Nicolás MaduroAFP
Após ocupar militarmente, em setembro de 2023, o presídio de Tocorón, onde operava o Tren de Aragua, o governo anunciou que havia "desmantelado totalmente" este grupo, a ponto de o chanceler Yván Gil classificar a sua existência como uma "ficção midiática" diante dos relatos de sua atividade fora da Venezuela.
Mas a narrativa mudou após a contestada eleição de 28 de julho, na qual o presidente Maduro foi proclamado reeleito para um terceiro mandato consecutivo de seis anos, em meio a denúncias de fraude por parte da oposição: o Tren de Aragua continua existindo e seu líder, o fugitivo Héctor Rusthenford Guerrero, conhecido como 'El Niño' Guerrero, é um agente dos Estados Unidos.
"'El Niño' Guerrero dirigiu pessoalmente parte dos desmandos e da violência criminal dos dias 29, 30 e 31 de julho", assegurou o mandatário, referindo-se aos protestos contra sua reeleição que foram duramente reprimidos e resultaram na prisão de 2.400 pessoas, muitas delas confinadas em Tocorón.
"Ele foi cooptado pela CIA", disse Maduro na segunda-feira. "Todo o operativo que foi feito mundialmente para declarar 'El Niño' Guerrero como terrorista fazia parte de uma fachada para encobri-lo, chantageá-lo, obrigá-lo a se juntar ao governo dos Estados Unidos na agressão contra a Venezuela", afirmou.
"Interesses próprios"
O grupo estendeu seus tentáculos a outros países como Colômbia, Peru e Chile, além dos Estados Unidos, onde as autoridades ofereceram recompensas milionárias por informações que levassem à captura de seus líderes.
"É possível que uma organização criminosa comece a adotar posturas políticas, mas geralmente o faz por seus próprios interesses", explica à AFP Phil Gunson, analista sênior do Crisis Group.
"Em circunstâncias normais, é mais vantajoso se alinhar com quem tem o poder e não com forças de oposição", acrescenta o especialista, que destaca o interesse do governo chavista em "satanizar a oposição e associá-la, na mente do público, a elementos negativos".

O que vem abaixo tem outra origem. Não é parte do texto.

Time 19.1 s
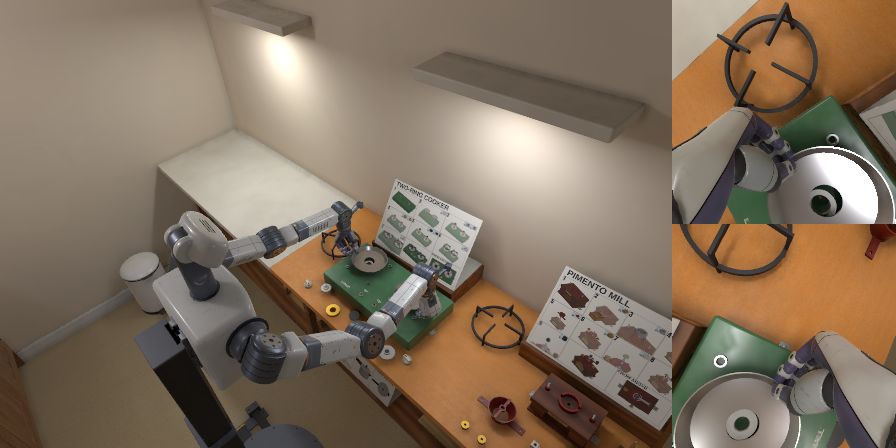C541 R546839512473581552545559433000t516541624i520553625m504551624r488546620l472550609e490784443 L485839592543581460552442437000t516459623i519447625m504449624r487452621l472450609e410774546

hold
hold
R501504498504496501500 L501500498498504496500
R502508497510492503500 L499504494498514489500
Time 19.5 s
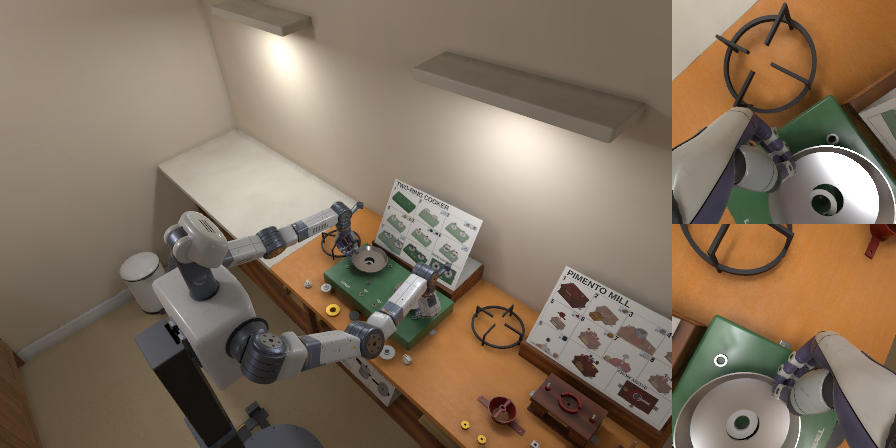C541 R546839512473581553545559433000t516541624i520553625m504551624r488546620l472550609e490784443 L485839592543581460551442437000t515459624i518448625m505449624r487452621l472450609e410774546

Maduro responsabilizou pela violência a líder oposicionista María Corina Machado e seu rival nas eleições, Edmundo González Urrutia, e pediu prisão para ambos.
González Urrutia foi para o exílio na Espanha, enquanto Machado passou à clandestinidade.
"Ações terroristas"
Este tipo de denúncia por parte do governo é frequente, sempre com os Estados Unidos como protagonistas.
Na segunda-feira, Maduro acusou Washington de ter "articulado" com o Tren de Aragua atentados contra ele e outros funcionários, além de "ações terroristas graves contra instalações políticas públicas, como o palácio (presidencial) de Miraflores, a sede da vice-presidência, a sede do Poder Judiciário, a Assembleia Nacional" e "instalações militares, policiais".
"É novo isso de usar organização criminosas em benefício político" em campanhas ou governos, indicou Hugo Acero Velásquez, professor universitário que foi subsecretário de Segurança de Bogotá.
O especialista descartou uma situação na Venezuela semelhante ao terror gerado por gangues no Haiti, onde controlam amplos territórios: "Não acredito que o Tren de Aragua tenha intenção de desestabilizar o governo de Maduro, e muito menos apoiar a oposição".
Os Estados Unidos — que não reconhecem a reeleição de Maduro — anunciaram há apenas dois meses sanções contra o Tren de Aragua, e o estado do Texas o declarou nesta semana como uma organização terrorista, em meio a denúncias do candidato republicano e ex-presidente Donald Trump, que afirma que numerosos migrantes estão chegando de países que "abriram suas prisões".
A imigração é, de fato, um tema central da campanha eleitoral americana.